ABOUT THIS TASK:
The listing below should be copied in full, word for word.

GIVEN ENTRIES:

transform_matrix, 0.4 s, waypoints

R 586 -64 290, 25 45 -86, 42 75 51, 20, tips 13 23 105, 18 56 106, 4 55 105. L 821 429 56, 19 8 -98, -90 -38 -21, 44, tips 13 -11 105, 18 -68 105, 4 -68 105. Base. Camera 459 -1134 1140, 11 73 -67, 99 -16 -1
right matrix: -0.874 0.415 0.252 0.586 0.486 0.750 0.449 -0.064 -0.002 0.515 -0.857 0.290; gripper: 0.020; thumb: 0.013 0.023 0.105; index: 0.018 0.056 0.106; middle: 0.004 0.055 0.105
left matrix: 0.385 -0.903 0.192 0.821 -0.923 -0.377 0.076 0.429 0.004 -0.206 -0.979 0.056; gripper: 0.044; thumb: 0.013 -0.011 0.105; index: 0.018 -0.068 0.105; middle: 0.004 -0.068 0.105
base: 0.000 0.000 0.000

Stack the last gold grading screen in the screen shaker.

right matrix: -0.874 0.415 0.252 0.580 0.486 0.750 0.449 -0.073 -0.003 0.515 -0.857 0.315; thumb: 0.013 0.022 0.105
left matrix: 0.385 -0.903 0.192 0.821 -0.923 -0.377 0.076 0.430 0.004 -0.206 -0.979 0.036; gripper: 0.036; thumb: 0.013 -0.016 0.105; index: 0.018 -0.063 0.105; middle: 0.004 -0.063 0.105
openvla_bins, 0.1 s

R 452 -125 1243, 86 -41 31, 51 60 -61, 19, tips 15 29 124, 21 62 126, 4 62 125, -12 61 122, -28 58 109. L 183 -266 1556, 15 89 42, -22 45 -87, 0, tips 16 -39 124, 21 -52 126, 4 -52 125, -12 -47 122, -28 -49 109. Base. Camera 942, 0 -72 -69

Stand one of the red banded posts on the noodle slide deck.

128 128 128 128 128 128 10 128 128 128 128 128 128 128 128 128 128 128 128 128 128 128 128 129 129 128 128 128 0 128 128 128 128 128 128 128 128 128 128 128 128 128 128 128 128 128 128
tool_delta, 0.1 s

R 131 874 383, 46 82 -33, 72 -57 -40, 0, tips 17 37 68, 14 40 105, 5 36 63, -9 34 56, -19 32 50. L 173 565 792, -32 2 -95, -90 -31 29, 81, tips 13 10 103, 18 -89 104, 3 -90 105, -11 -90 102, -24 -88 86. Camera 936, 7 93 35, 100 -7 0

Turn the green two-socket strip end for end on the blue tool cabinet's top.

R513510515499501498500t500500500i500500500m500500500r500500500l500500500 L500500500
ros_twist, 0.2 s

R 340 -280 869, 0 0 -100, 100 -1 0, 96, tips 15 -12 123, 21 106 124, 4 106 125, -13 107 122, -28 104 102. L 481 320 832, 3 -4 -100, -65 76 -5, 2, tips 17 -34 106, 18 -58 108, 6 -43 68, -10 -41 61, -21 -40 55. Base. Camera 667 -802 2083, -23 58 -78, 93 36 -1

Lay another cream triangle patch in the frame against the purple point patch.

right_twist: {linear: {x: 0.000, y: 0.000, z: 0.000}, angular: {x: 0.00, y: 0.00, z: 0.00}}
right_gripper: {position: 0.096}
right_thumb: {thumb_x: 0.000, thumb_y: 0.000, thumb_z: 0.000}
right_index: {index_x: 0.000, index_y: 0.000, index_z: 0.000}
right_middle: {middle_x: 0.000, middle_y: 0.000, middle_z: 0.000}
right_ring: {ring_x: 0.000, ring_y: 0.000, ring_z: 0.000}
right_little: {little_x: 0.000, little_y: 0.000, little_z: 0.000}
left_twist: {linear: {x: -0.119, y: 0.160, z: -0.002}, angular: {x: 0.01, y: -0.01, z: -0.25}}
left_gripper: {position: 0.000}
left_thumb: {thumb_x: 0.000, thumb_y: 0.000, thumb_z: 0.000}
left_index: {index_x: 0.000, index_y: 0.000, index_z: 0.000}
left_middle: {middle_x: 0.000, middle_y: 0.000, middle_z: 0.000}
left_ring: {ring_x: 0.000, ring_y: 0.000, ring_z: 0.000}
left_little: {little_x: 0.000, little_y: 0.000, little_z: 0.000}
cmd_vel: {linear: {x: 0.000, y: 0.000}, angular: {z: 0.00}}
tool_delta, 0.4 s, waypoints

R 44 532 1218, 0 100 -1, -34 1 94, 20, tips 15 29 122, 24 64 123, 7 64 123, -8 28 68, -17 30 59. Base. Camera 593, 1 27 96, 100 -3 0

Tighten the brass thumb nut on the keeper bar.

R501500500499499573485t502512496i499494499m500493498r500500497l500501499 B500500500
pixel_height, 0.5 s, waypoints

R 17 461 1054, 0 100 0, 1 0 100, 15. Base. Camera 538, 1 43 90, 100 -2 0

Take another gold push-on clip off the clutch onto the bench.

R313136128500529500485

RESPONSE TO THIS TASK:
transform_matrix, 0.4 s, waypoints

R 586 -64 290, 25 45 -86, 42 75 51, 20, tips 13 23 105, 18 56 106, 4 55 105. L 821 429 56, 19 8 -98, -90 -38 -21, 44, tips 13 -11 105, 18 -68 105, 4 -68 105. Base. Camera 459 -1134 1140, 11 73 -67, 99 -16 -1
right matrix: -0.874 0.415 0.252 0.586 0.486 0.750 0.449 -0.064 -0.002 0.515 -0.857 0.290; gripper: 0.020; thumb: 0.013 0.023 0.105; index: 0.018 0.056 0.106; middle: 0.004 0.055 0.105
left matrix: 0.385 -0.903 0.192 0.821 -0.923 -0.377 0.076 0.429 0.004 -0.206 -0.979 0.056; gripper: 0.044; thumb: 0.013 -0.011 0.105; index: 0.018 -0.068 0.105; middle: 0.004 -0.068 0.105
base: 0.000 0.000 0.000

Stack the last gold grading screen in the screen shaker.

right matrix: -0.874 0.415 0.252 0.580 0.486 0.750 0.449 -0.073 -0.003 0.515 -0.857 0.315; thumb: 0.013 0.022 0.105
left matrix: 0.385 -0.903 0.192 0.821 -0.923 -0.377 0.076 0.430 0.004 -0.206 -0.979 0.036; gripper: 0.036; thumb: 0.013 -0.016 0.105; index: 0.018 -0.063 0.105; middle: 0.004 -0.063 0.105
openvla_bins, 0.1 s

R 452 -125 1243, 86 -41 31, 51 60 -61, 19, tips 15 29 124, 21 62 126, 4 62 125, -12 61 122, -28 58 109. L 183 -266 1556, 15 89 42, -22 45 -87, 0, tips 16 -39 124, 21 -52 126, 4 -52 125, -12 -47 122, -28 -49 109. Base. Camera 942, 0 -72 -69

Stand one of the red banded posts on the noodle slide deck.

128 128 128 128 128 128 10 128 128 128 128 128 128 128 128 128 128 128 128 128 128 128 128 129 129 128 128 128 0 128 128 128 128 128 128 128 128 128 128 128 128 128 128 128 128 128 128
tool_delta, 0.1 s

R 131 874 383, 46 82 -33, 72 -57 -40, 0, tips 17 37 68, 14 40 105, 5 36 63, -9 34 56, -19 32 50. L 173 565 792, -32 2 -95, -90 -31 29, 81, tips 13 10 103, 18 -89 104, 3 -90 105, -11 -90 102, -24 -88 86. Camera 936, 7 93 35, 100 -7 0

Turn the green two-socket strip end for end on the blue tool cabinet's top.

R513510515499501498500t500500500i500500500m500500500r500500500l500500500 L500500500
ros_twist, 0.2 s

R 340 -280 869, 0 0 -100, 100 -1 0, 96, tips 15 -12 123, 21 106 124, 4 106 125, -13 107 122, -28 104 102. L 481 320 832, 3 -4 -100, -65 76 -5, 2, tips 17 -34 106, 18 -58 108, 6 -43 68, -10 -41 61, -21 -40 55. Base. Camera 667 -802 2083, -23 58 -78, 93 36 -1

Lay another cream triangle patch in the frame against the purple point patch.

right_twist: {linear: {x: 0.000, y: 0.000, z: 0.000}, angular: {x: 0.00, y: 0.00, z: 0.00}}
right_gripper: {position: 0.096}
right_thumb: {thumb_x: 0.000, thumb_y: 0.000, thumb_z: 0.000}
right_index: {index_x: 0.000, index_y: 0.000, index_z: 0.000}
right_middle: {middle_x: 0.000, middle_y: 0.000, middle_z: 0.000}
right_ring: {ring_x: 0.000, ring_y: 0.000, ring_z: 0.000}
right_little: {little_x: 0.000, little_y: 0.000, little_z: 0.000}
left_twist: {linear: {x: -0.119, y: 0.160, z: -0.002}, angular: {x: 0.01, y: -0.01, z: -0.25}}
left_gripper: {position: 0.000}
left_thumb: {thumb_x: 0.000, thumb_y: 0.000, thumb_z: 0.000}
left_index: {index_x: 0.000, index_y: 0.000, index_z: 0.000}
left_middle: {middle_x: 0.000, middle_y: 0.000, middle_z: 0.000}
left_ring: {ring_x: 0.000, ring_y: 0.000, ring_z: 0.000}
left_little: {little_x: 0.000, little_y: 0.000, little_z: 0.000}
cmd_vel: {linear: {x: 0.000, y: 0.000}, angular: {z: 0.00}}
tool_delta, 0.4 s, waypoints

R 44 532 1218, 0 100 -1, -34 1 94, 20, tips 15 29 122, 24 64 123, 7 64 123, -8 28 68, -17 30 59. Base. Camera 593, 1 27 96, 100 -3 0

Tighten the brass thumb nut on the keeper bar.

R501500500499499573485t502512496i499494499m500493498r500500497l500501499 B500500500
pixel_height, 0.5 s, waypoints

R 17 461 1054, 0 100 0, 1 0 100, 15. Base. Camera 538, 1 43 90, 100 -2 0

Take another gold push-on clip off the clutch onto the bench.

R313136128500529500485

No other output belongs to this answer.